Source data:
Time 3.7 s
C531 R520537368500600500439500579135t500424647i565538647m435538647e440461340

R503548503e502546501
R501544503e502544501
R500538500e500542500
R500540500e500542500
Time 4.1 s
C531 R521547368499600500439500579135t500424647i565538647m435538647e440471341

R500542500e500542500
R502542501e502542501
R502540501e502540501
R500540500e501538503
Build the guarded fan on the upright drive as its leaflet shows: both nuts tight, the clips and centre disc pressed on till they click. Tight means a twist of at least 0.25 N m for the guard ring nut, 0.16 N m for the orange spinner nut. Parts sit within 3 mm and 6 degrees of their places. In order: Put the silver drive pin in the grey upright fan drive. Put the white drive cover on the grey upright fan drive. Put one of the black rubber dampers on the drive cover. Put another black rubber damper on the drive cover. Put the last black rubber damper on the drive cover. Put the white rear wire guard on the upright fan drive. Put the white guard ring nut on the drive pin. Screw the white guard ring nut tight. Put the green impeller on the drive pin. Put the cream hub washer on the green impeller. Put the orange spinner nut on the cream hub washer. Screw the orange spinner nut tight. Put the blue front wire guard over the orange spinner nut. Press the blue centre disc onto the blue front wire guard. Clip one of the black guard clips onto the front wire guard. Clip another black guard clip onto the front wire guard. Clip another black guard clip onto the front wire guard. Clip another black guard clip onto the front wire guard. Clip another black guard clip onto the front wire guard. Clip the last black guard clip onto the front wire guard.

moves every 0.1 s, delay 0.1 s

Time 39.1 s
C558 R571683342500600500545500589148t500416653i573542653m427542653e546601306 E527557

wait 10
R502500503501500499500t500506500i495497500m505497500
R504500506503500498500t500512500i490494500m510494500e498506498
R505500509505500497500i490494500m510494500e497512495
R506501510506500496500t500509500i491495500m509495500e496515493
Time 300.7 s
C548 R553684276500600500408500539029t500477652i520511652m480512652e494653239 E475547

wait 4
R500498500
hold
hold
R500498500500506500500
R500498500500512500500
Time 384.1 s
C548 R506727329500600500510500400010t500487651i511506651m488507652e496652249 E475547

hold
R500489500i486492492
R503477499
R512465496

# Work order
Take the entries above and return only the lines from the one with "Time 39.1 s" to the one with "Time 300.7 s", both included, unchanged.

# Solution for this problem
Time 39.1 s
C558 R571683342500600500545500589148t500416653i573542653m427542653e546601306 E527557

wait 10
R502500503501500499500t500506500i495497500m505497500
R504500506503500498500t500512500i490494500m510494500e498506498
R505500509505500497500i490494500m510494500e497512495
R506501510506500496500t500509500i491495500m509495500e496515493
Time 300.7 s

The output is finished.